There were other factual errors: The current federal estate tax was signed into law by Woodrow Wilson, not Theodore Roosevelt, though taxes on estates had been collected during Roosevelt’s tenure. Betsy DeVos, now headed for a second tour as chairman of the Michigan Republican Party, and her husband, Dick, supported G. Scott Romney for attorney general at the 1998 state convention, not Romney’s conservative opponent.

Sins of omission: It would have been gracious to note that former Reps. Jim Symington of Missouri and Jack Bingham of New York helped keep the idea of national service for young people alive in the 1970s and that a commission headed by former Sens. Gary Hart of Colorado and Warren Rudman of New Hampshire recommended a Department of Homeland Security well before Congress or President Bush embraced it.

And then there are the misjudgments. The most widely ridiculed and rejected column of the year, so far as readers were concerned, was my misguided effort to play movie critic by decrying the simulated destruction of New York in “Spider-Man.” I was disturbed by its echoes of 9-11, and many of you couldn’t believe that what one reader called “that ridiculous comparison” ever entered my mind. The grandson who had recommended the movie to me concluded, rightly, that I am a hopeless fuddy-duddy (a word that is probably not part of his teenage vocabulary).

Other misjudgments: In January, I saw bright prospects for bipartisan agreement on renewing and improving the welfare reform law. Republicans and Democrats never could get together on a sequel, postponing the issue, along with many others, until next year. I also was overoptimistic about some substantial form of national service being enacted; a new short-term military enlistment program survived in Congress, but not much else.

On the political front, I greatly overestimated former Democratic Rep. Tim Penny’s chances of being elected governor of Minnesota as an independent; he finished third. In September, I chastised voters for turning away from an election in which both parties offered many able, articulate candidates. By October, I was echoing the voters, criticizing the negative ads, the trivialization of issues and almost everything else in a “campaign of avoidance.”

Overall, I underestimated the extent to which national security issues — the war on terrorism, the possible showdown with Iraq — would compete with the economy and domestic issues as a focus for voters. But at least three pre-election columns pointed up the muddled messages Democrats were sending on Iraq and economic policy, a principal reason why they lost seats in Congress.

Cautionary columns arguing that the McCain-Feingold campaign finance law is likely to have perverse consequences irked many readers, but developments so far confirm that it may well weaken the national parties and divert money into even murkier passages.

If liberals were unhappy with those columns, conservatives complained about my nagging against estate tax repeal and against making the 2001 Bush tax cuts permanent. But my most repetitious rant — six separate columns — concerned the growing fiscal crisis in the states. That is coming to a head now, but official Washington still wants to ignore it.

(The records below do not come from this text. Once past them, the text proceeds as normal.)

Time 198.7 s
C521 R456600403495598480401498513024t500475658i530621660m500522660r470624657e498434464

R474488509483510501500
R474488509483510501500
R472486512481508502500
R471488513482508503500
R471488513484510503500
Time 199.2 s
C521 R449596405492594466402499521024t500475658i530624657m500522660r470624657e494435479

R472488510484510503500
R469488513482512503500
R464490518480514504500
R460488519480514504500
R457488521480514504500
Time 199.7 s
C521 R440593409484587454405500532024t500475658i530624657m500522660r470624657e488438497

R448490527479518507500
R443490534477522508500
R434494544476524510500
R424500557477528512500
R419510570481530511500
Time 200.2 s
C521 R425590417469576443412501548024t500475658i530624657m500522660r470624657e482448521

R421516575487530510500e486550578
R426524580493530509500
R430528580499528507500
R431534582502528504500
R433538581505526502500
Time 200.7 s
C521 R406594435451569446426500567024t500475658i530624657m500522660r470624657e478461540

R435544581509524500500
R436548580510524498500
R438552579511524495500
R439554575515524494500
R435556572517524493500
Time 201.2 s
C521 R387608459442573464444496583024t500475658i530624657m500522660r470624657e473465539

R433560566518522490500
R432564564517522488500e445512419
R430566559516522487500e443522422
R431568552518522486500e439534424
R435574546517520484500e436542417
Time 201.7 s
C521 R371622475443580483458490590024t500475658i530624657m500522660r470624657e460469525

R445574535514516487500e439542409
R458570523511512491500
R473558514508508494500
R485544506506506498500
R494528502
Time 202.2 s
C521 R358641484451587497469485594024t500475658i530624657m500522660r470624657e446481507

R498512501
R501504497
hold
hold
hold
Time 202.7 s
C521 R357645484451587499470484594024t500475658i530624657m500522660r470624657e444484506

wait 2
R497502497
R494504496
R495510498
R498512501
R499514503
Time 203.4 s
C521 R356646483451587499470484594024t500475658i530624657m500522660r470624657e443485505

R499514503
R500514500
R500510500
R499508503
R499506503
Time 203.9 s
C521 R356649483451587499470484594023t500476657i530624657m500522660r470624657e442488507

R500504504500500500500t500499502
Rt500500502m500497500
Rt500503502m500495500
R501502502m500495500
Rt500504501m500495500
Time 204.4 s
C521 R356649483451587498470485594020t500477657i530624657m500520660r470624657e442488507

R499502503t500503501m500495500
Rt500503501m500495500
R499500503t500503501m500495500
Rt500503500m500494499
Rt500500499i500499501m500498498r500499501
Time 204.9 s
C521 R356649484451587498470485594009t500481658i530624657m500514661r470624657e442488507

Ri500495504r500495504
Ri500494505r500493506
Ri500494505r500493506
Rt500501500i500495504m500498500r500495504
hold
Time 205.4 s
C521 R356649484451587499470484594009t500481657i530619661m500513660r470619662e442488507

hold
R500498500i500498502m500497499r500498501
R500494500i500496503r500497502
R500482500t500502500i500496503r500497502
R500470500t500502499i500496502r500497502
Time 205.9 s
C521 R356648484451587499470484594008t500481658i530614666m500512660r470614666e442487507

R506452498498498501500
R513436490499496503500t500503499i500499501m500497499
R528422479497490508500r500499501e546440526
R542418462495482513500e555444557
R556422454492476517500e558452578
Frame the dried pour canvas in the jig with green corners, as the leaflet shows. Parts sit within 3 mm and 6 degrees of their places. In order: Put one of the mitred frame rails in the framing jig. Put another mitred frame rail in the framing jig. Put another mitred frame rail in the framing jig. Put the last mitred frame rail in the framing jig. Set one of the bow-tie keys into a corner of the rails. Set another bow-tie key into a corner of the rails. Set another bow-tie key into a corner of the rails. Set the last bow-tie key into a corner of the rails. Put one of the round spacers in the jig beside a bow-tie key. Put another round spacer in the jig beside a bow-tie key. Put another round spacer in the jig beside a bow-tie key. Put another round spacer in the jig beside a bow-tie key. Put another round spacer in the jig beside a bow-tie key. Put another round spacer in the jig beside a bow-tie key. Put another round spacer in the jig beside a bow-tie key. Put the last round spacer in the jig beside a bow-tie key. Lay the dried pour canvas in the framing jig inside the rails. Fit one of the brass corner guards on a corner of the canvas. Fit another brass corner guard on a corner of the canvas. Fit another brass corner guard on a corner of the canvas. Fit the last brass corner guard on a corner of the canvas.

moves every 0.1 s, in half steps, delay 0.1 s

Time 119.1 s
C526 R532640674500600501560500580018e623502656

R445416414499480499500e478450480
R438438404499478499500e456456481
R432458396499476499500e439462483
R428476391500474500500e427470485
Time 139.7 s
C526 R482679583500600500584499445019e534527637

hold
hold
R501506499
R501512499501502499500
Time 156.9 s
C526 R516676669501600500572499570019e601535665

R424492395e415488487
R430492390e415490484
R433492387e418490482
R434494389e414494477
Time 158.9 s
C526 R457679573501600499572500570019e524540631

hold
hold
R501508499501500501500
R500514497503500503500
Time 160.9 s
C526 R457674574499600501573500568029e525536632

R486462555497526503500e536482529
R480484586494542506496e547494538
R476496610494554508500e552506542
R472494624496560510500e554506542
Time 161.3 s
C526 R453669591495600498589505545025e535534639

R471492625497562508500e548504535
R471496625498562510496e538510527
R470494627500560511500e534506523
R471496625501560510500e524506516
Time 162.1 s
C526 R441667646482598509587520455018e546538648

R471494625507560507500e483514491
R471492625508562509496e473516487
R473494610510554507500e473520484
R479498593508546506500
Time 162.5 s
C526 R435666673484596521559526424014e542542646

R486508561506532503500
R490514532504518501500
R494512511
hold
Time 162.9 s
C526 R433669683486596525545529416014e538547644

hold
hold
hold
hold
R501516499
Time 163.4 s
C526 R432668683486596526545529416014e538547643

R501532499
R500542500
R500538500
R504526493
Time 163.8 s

The e-mail basket was flooded for a time when a left-wing outfit condemned me for saying that George Bush had won the 2000 election; by their oddball logic, it doesn’t matter who is in the Oval Office; Al Gore “won” because he received more votes.

They awarded me the title of “media whore of the month.” Thanks for the honor.

I cannot promise an error-free ’03, but it is the year the Cubs finally will win the pennant. You heard it here first.


— David Broder is a columnist for Washington Post Writers Group.